Dona Maria

 

 

J’ÉTAIS la fille d’un roi et m’appelais dona Maria ; j’aimais un capitaine, à cause du bien qu’il me voulait. Mon père, quand il le sut, rendit ma vie très dure ; il me donnait le pain par once et me mesurait l’eau.

Le roi fit publier par toute la ville que calfats et charpentiers eussent à se réunir le jour même, afin de construire un vaisseau pour emmener dona Maria. Les calfats étaient nombreux, ils eurent fini le jour même ; on mit dans le vaisseau des vivres pour sept ans et un jour, on mit la nef en mer sans voiles et sans rames. Dona Maria était dedans sans nulle compagnie. Elle arriva à une terre où il n’y avait nulles gens, si ce n’est un ermite pieux qui menait une sainte vie.

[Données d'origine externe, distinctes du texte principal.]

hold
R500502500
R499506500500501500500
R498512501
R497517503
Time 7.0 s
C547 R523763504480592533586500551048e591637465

– Qui t’a conduite ici, femme, pour la perte de mon âme ?

– Continue, pieux ermite, à mener ta sainte vie. Ce vent, qui m’a menée ici, pourra me remmener. Souffle, vent, souffle ; obéissez, vagues, conduisez-moi dans mon pays, c’est ce que je souhaite.

Le roi, étant à la fenêtre à l’heure de midi, vit entrer un navire sans voiles et sans rames.

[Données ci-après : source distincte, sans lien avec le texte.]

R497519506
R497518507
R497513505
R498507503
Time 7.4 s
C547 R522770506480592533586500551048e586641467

– Dites-moi, quel est ce vaisseau qui entre sans ma permission ?

– C’est votre fille, seigneur, appelée dona Maria.

– Puisque c’est ma fille, je la veux aller visiter. Dis-moi, toi, ma fille, comment tu as traversé les mers ?

– Les mers me rendaient honneur, les vents me faisaient courtoisie et les anges venaient la nuit pour me tenir compagnie. Ils partaient avec le soleil et revenaient le lendemain, et la Vierge m’appelait sa servante Maria.

 

 

 

Théodore Boudet, comte de PUYMAIGRE,

Choix de vieux chants portugais,

traduits et annotés par

le comte de Puymaigre,

1881.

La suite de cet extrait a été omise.